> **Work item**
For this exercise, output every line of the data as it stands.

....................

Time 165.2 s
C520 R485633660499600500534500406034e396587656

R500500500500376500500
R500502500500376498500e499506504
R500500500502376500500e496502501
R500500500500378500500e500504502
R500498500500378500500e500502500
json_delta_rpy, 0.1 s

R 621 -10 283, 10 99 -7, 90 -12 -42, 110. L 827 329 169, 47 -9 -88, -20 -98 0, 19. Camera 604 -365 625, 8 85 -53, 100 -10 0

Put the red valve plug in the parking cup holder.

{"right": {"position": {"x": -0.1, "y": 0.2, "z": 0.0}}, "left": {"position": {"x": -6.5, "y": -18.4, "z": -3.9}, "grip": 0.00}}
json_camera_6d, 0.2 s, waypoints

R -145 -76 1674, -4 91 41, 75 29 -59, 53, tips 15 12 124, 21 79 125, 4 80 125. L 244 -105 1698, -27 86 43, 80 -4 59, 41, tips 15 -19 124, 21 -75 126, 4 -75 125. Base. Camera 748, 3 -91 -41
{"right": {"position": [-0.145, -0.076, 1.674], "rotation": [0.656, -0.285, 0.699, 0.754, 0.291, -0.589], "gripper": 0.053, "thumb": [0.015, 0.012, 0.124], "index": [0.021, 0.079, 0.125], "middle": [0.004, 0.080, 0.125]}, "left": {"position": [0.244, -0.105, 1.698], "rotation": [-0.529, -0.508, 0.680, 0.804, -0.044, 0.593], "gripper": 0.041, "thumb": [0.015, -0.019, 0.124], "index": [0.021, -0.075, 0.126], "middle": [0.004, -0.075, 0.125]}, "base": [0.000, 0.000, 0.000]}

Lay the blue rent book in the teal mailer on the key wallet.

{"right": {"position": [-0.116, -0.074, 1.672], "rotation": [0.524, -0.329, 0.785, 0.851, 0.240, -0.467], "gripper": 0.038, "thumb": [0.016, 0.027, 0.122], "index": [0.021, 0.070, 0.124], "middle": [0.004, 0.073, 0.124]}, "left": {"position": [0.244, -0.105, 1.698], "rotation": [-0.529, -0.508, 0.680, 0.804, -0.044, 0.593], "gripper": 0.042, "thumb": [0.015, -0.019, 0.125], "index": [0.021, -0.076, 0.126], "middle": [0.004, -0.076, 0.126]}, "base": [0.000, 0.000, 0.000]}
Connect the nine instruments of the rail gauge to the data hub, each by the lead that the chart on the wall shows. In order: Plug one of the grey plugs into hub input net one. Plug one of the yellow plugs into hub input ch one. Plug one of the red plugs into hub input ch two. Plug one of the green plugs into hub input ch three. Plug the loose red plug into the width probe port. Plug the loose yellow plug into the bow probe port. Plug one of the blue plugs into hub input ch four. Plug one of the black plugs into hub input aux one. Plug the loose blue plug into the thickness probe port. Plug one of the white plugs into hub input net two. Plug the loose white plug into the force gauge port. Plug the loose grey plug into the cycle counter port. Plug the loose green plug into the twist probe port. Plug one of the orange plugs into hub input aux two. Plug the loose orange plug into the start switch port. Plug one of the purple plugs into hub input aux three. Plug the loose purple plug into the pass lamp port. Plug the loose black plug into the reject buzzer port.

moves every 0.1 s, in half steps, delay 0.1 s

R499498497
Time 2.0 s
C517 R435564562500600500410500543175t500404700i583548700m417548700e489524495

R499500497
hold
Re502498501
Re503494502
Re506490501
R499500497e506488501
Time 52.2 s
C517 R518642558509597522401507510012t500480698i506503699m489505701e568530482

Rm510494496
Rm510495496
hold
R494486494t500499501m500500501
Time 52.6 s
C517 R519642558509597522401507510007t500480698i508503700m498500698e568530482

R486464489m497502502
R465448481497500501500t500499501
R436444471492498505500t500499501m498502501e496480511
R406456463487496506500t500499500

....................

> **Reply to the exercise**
Time 165.2 s
C520 R485633660499600500534500406034e396587656

R500500500500376500500
R500502500500376498500e499506504
R500500500502376500500e496502501
R500500500500378500500e500504502
R500498500500378500500e500502500
json_delta_rpy, 0.1 s

R 621 -10 283, 10 99 -7, 90 -12 -42, 110. L 827 329 169, 47 -9 -88, -20 -98 0, 19. Camera 604 -365 625, 8 85 -53, 100 -10 0

Put the red valve plug in the parking cup holder.

{"right": {"position": {"x": -0.1, "y": 0.2, "z": 0.0}}, "left": {"position": {"x": -6.5, "y": -18.4, "z": -3.9}, "grip": 0.00}}
json_camera_6d, 0.2 s, waypoints

R -145 -76 1674, -4 91 41, 75 29 -59, 53, tips 15 12 124, 21 79 125, 4 80 125. L 244 -105 1698, -27 86 43, 80 -4 59, 41, tips 15 -19 124, 21 -75 126, 4 -75 125. Base. Camera 748, 3 -91 -41
{"right": {"position": [-0.145, -0.076, 1.674], "rotation": [0.656, -0.285, 0.699, 0.754, 0.291, -0.589], "gripper": 0.053, "thumb": [0.015, 0.012, 0.124], "index": [0.021, 0.079, 0.125], "middle": [0.004, 0.080, 0.125]}, "left": {"position": [0.244, -0.105, 1.698], "rotation": [-0.529, -0.508, 0.680, 0.804, -0.044, 0.593], "gripper": 0.041, "thumb": [0.015, -0.019, 0.124], "index": [0.021, -0.075, 0.126], "middle": [0.004, -0.075, 0.125]}, "base": [0.000, 0.000, 0.000]}

Lay the blue rent book in the teal mailer on the key wallet.

{"right": {"position": [-0.116, -0.074, 1.672], "rotation": [0.524, -0.329, 0.785, 0.851, 0.240, -0.467], "gripper": 0.038, "thumb": [0.016, 0.027, 0.122], "index": [0.021, 0.070, 0.124], "middle": [0.004, 0.073, 0.124]}, "left": {"position": [0.244, -0.105, 1.698], "rotation": [-0.529, -0.508, 0.680, 0.804, -0.044, 0.593], "gripper": 0.042, "thumb": [0.015, -0.019, 0.125], "index": [0.021, -0.076, 0.126], "middle": [0.004, -0.076, 0.126]}, "base": [0.000, 0.000, 0.000]}
Connect the nine instruments of the rail gauge to the data hub, each by the lead that the chart on the wall shows. In order: Plug one of the grey plugs into hub input net one. Plug one of the yellow plugs into hub input ch one. Plug one of the red plugs into hub input ch two. Plug one of the green plugs into hub input ch three. Plug the loose red plug into the width probe port. Plug the loose yellow plug into the bow probe port. Plug one of the blue plugs into hub input ch four. Plug one of the black plugs into hub input aux one. Plug the loose blue plug into the thickness probe port. Plug one of the white plugs into hub input net two. Plug the loose white plug into the force gauge port. Plug the loose grey plug into the cycle counter port. Plug the loose green plug into the twist probe port. Plug one of the orange plugs into hub input aux two. Plug the loose orange plug into the start switch port. Plug one of the purple plugs into hub input aux three. Plug the loose purple plug into the pass lamp port. Plug the loose black plug into the reject buzzer port.

moves every 0.1 s, in half steps, delay 0.1 s

R499498497
Time 2.0 s
C517 R435564562500600500410500543175t500404700i583548700m417548700e489524495

R499500497
hold
Re502498501
Re503494502
Re506490501
R499500497e506488501
Time 52.2 s
C517 R518642558509597522401507510012t500480698i506503699m489505701e568530482

Rm510494496
Rm510495496
hold
R494486494t500499501m500500501
Time 52.6 s
C517 R519642558509597522401507510007t500480698i508503700m498500698e568530482

R486464489m497502502
R465448481497500501500t500499501
R436444471492498505500t500499501m498502501e496480511
R406456463487496506500t500499500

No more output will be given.